Глава Ассур, разумеется, удержала лицо, даже достоверно изобразила нечто вроде сочувствия. Но при помощи ментального резонанса я мог заглянуть глубже ровной глади этого омута и найти там, около дна, досадливое раздражение.
А чего ж ты хотела, красавица? Думала, я спущу твою снисходительность?
Привыкай. Глядеть на себя свысока я не позволю. Никому.
– Возможно, мои слова прозвучали излишне самонадеянно, но мной двигал искренний порыв – или профессиональная привычка, если угодно, – ловко отмазалась Сарнеди, смягчая удар. – Я обязана признать долг рода Ассур перед вами за возвращение в целости моей внучки. И обязана оплатить этот долг – как глава рода, как старшая Лейты. Чего вы хотите, господин Сам-Знаю-Кто?

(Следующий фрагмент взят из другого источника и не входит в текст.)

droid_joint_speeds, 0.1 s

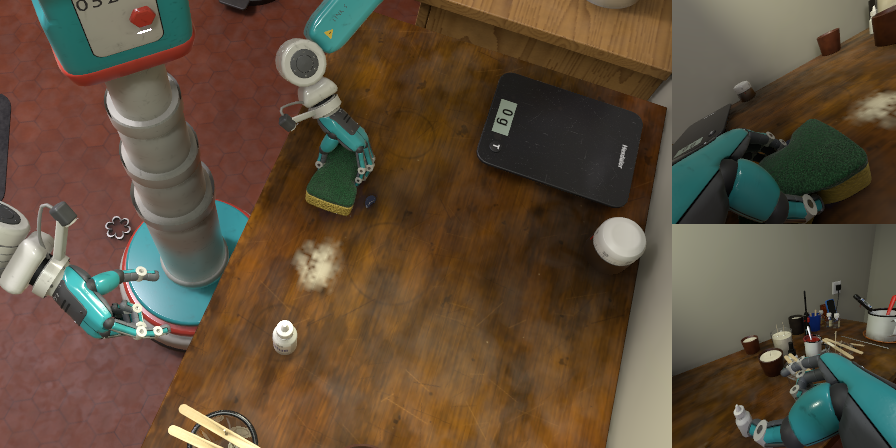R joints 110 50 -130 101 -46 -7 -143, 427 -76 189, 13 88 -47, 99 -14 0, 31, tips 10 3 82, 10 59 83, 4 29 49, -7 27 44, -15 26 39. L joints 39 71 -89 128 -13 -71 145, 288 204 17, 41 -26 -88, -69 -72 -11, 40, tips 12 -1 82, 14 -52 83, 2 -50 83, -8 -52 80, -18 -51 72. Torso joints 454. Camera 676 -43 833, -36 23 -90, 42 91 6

– Моё желание просто и легко реализуемо. Из-за определённых обстоятельств моя память лишена цельности. Естественно моё желание заполнить лакуны; если угодно, исцелиться. И помощь рода Ассур в этом деле будет оценена мной по достоинству.
– Понятно. Я слышала от внучки, что вы готовы отказаться от привезённых вами трофеев?
– Если это позволит мне изучить больше, – мягко напомнил я про небольшое условие отказа, – то вполне. И без сожалений.
– Больше? – переспросила Сарнеди. – Насколько?